The artist Jeff Wall: Brief positioning

Jeff Wall is currently ranked 101st in the world by artist, according to a computer-generated ranking of all exhibitions worldwide; at least 600,000 exhibitions are already included in the evaluation.

Around 2007, at the height of his creativity and fame, he was ranked about 50 places higher in this world ranking of art, but even ranking 100-x certainly justifies the assumption that art lovers either already know the artist Jeff Wall and his work or would like to get to know him.

Canadian photographer Jeff Wall on April 18, 2009
Canadian photographer Jeff Wall on April 18, 2009
by Cea. [CC BY 2.0], via Wikimedia Commons

His photographic art has made him one of the most renowned contemporary photographers, with several of his images revered as “icons of contemporary photography .” This photographic art is also categorized as conceptual photographic art, an art movement with which Jeff Wall experimented in his early years.

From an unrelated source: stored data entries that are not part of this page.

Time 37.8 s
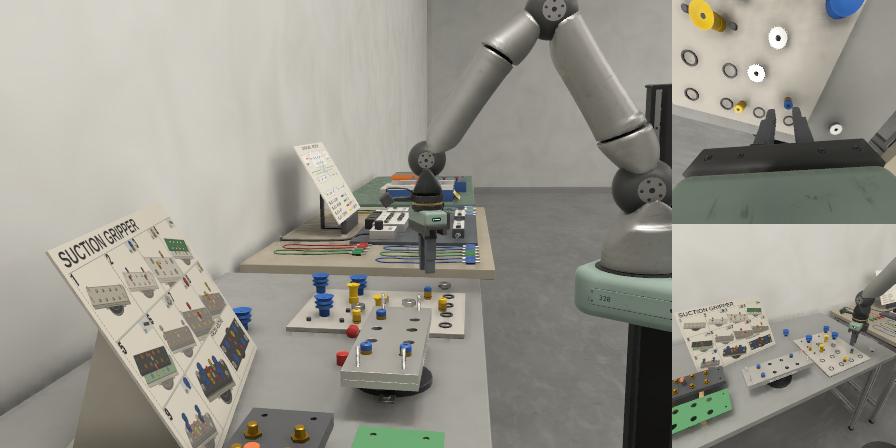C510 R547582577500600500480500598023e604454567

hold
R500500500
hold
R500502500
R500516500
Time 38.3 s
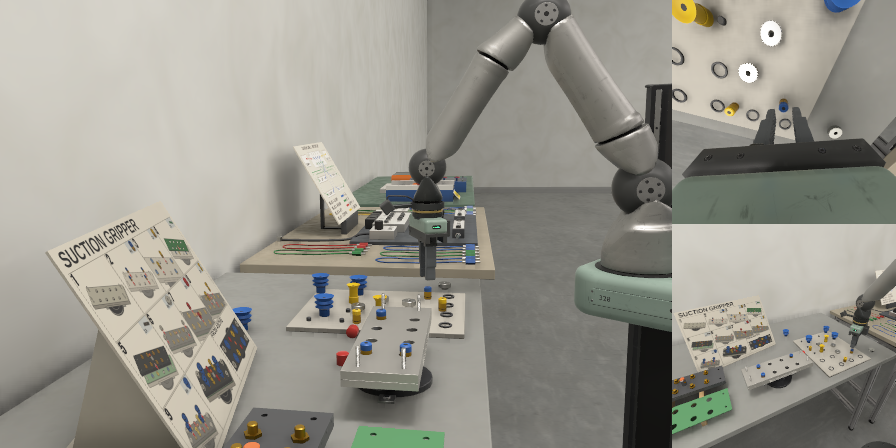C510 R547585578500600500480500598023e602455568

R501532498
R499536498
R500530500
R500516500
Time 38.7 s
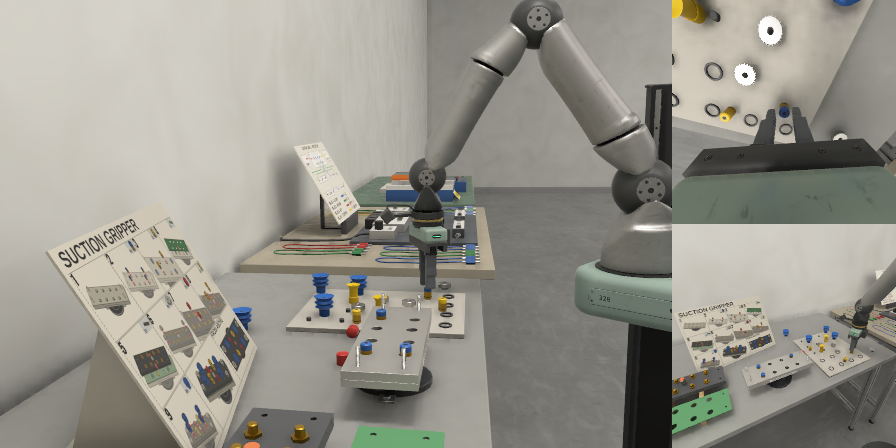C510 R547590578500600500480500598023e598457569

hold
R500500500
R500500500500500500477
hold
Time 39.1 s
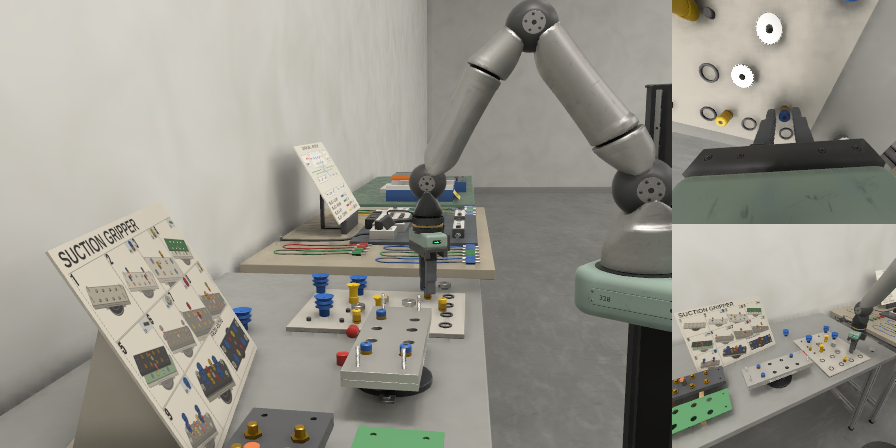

Jeff Wall also became known through art historical publications , e.g. about Dan Graham, Rodney Graham, Roy Arden, Ken Lum, Stephan Balkenhol, On Kawara and other contemporary artists.

The main themes of Jeff Wall's artistic work

Jeff Wall creates images like films – each image tells a story, each image is meticulously composed down to the smallest detail in the background. These photographs cannot be viewed just once; with each newly discovered detail, the story the photograph aims to convey can also change.

As soon as it was available, Wall used digital editing programs; he began piecing together images from many individual details.

Jeff Wall discovered the lightbox as a presentation format early on and considered it the best way to present his images. He described the lightbox as a delivery system (in the sense of a practical device for transporting the content of his photographic art).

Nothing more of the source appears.